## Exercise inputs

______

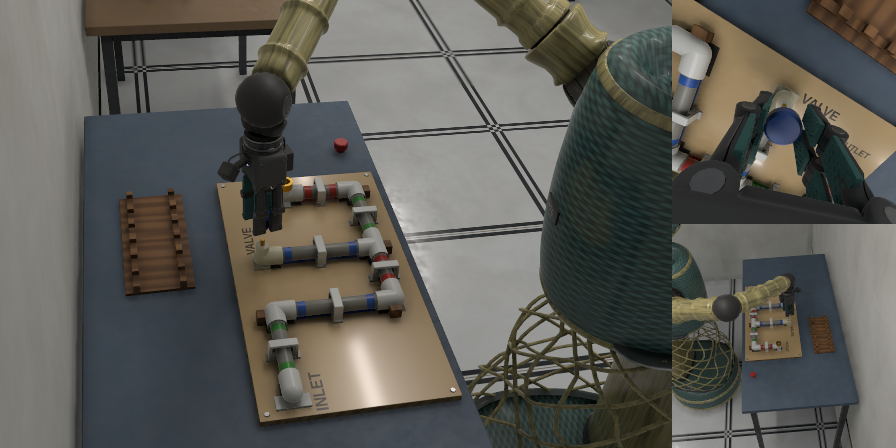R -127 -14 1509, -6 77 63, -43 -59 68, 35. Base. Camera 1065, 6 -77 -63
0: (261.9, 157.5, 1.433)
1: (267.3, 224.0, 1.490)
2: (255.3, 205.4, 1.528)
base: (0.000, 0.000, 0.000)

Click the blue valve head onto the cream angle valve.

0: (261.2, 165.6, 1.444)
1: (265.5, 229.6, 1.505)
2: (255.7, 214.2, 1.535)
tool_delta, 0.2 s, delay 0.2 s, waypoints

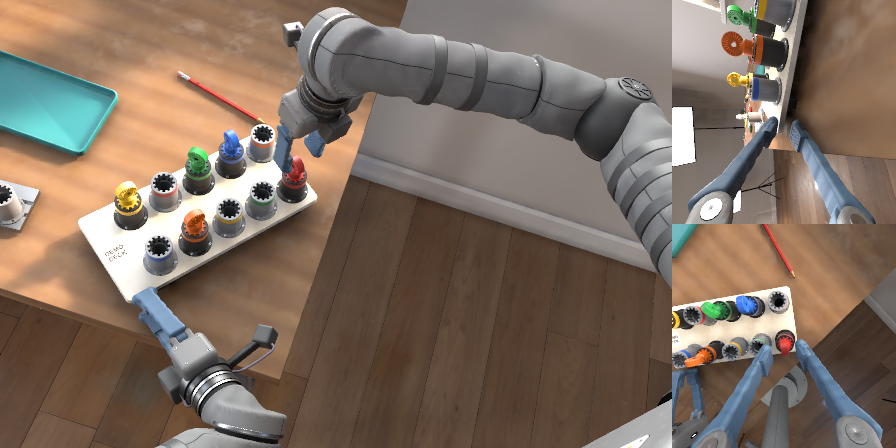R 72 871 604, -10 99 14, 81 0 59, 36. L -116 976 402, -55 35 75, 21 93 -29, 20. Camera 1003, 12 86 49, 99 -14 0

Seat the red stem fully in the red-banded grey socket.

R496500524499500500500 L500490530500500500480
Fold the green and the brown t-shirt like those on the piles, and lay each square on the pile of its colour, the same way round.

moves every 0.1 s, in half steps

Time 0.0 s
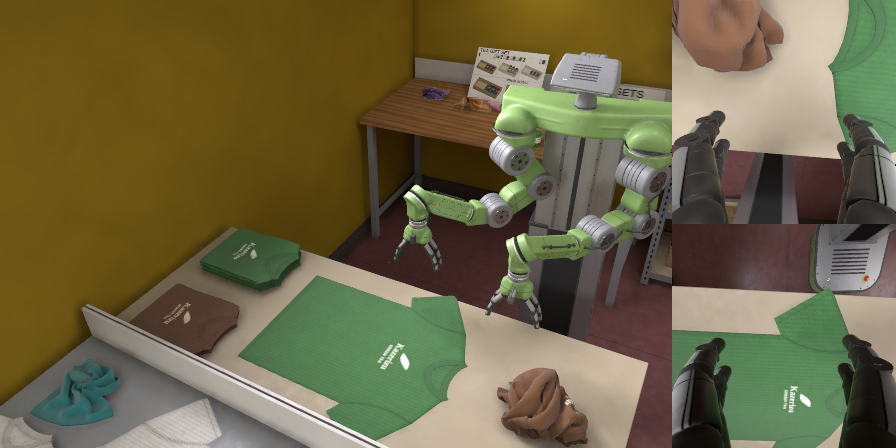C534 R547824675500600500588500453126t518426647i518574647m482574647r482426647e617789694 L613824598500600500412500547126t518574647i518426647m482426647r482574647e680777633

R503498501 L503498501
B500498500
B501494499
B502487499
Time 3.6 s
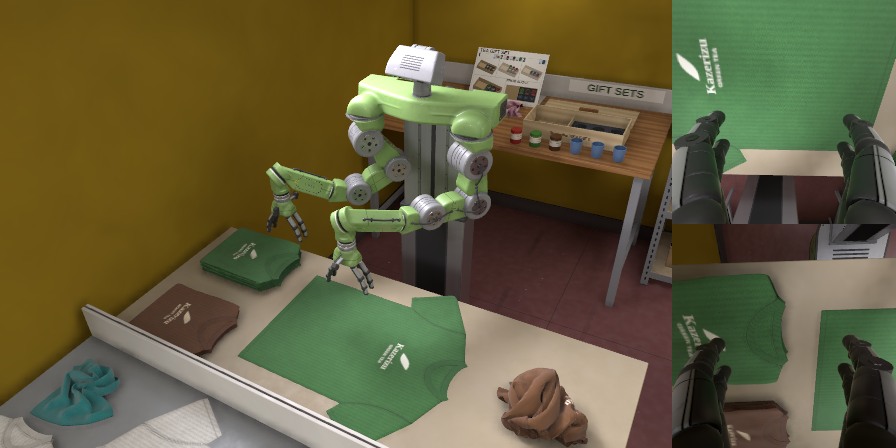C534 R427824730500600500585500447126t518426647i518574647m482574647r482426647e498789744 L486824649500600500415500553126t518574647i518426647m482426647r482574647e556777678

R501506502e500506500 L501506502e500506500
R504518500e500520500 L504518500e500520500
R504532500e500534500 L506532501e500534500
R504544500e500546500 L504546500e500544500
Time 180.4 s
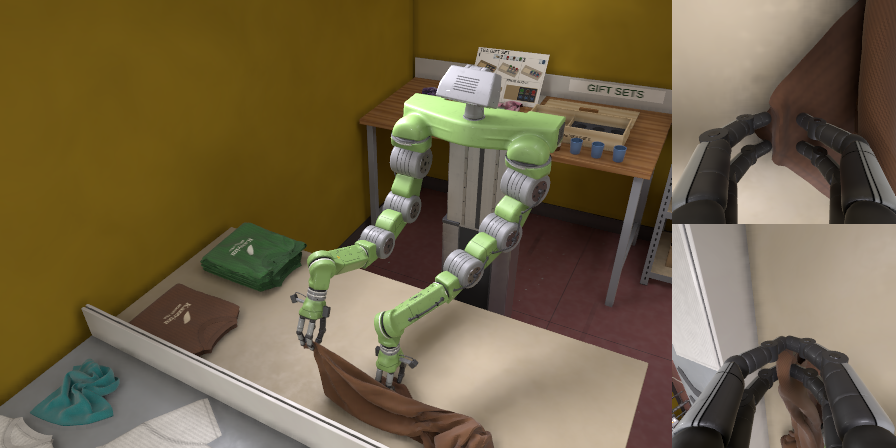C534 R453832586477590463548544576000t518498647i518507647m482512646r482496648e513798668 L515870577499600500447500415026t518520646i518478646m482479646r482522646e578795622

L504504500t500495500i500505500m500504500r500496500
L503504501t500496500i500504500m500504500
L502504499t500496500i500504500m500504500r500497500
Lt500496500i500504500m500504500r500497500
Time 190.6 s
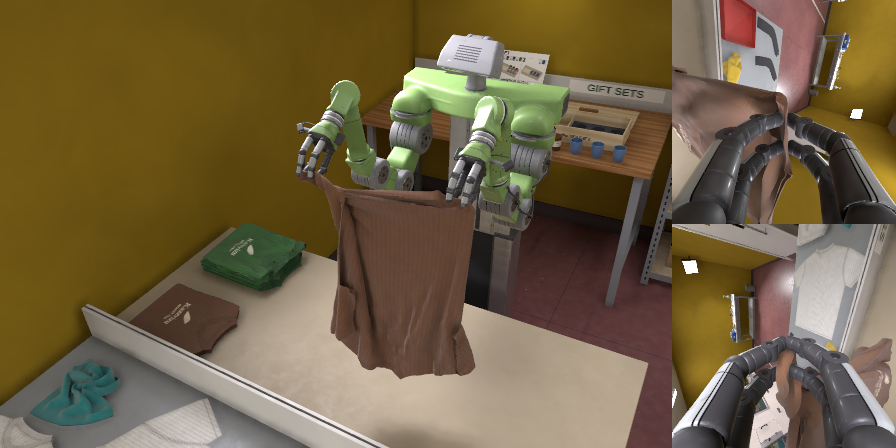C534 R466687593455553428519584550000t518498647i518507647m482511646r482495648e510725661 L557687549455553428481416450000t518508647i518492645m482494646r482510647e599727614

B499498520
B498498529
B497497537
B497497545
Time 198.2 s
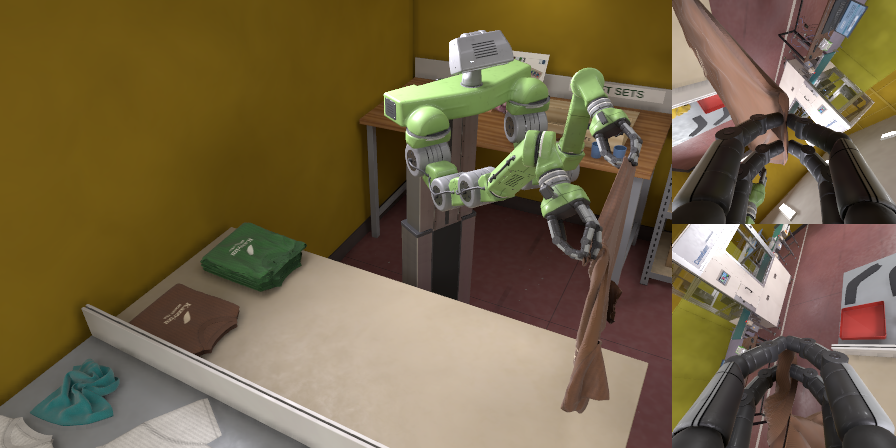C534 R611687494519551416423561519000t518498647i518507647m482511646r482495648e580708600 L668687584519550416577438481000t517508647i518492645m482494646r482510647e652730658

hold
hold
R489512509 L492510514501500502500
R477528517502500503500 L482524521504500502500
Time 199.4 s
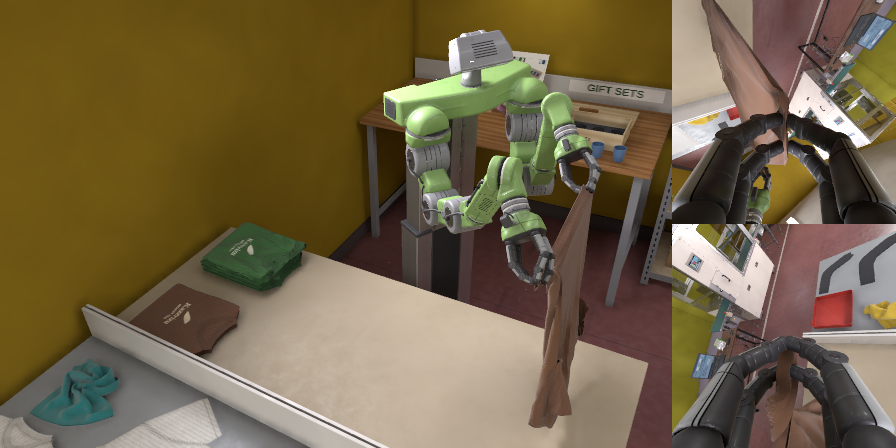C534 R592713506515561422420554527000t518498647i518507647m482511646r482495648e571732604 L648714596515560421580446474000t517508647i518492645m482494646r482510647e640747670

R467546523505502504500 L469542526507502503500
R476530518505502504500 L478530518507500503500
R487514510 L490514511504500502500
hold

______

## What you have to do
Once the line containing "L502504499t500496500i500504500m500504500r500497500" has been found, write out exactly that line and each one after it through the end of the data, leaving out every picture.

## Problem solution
L502504499t500496500i500504500m500504500r500497500
Lt500496500i500504500m500504500r500497500
Time 190.6 s
C534 R466687593455553428519584550000t518498647i518507647m482511646r482495648e510725661 L557687549455553428481416450000t518508647i518492645m482494646r482510647e599727614

B499498520
B498498529
B497497537
B497497545
Time 198.2 s
C534 R611687494519551416423561519000t518498647i518507647m482511646r482495648e580708600 L668687584519550416577438481000t517508647i518492645m482494646r482510647e652730658

hold
hold
R489512509 L492510514501500502500
R477528517502500503500 L482524521504500502500
Time 199.4 s
C534 R592713506515561422420554527000t518498647i518507647m482511646r482495648e571732604 L648714596515560421580446474000t517508647i518492645m482494646r482510647e640747670

R467546523505502504500 L469542526507502503500
R476530518505502504500 L478530518507500503500
R487514510 L490514511504500502500
hold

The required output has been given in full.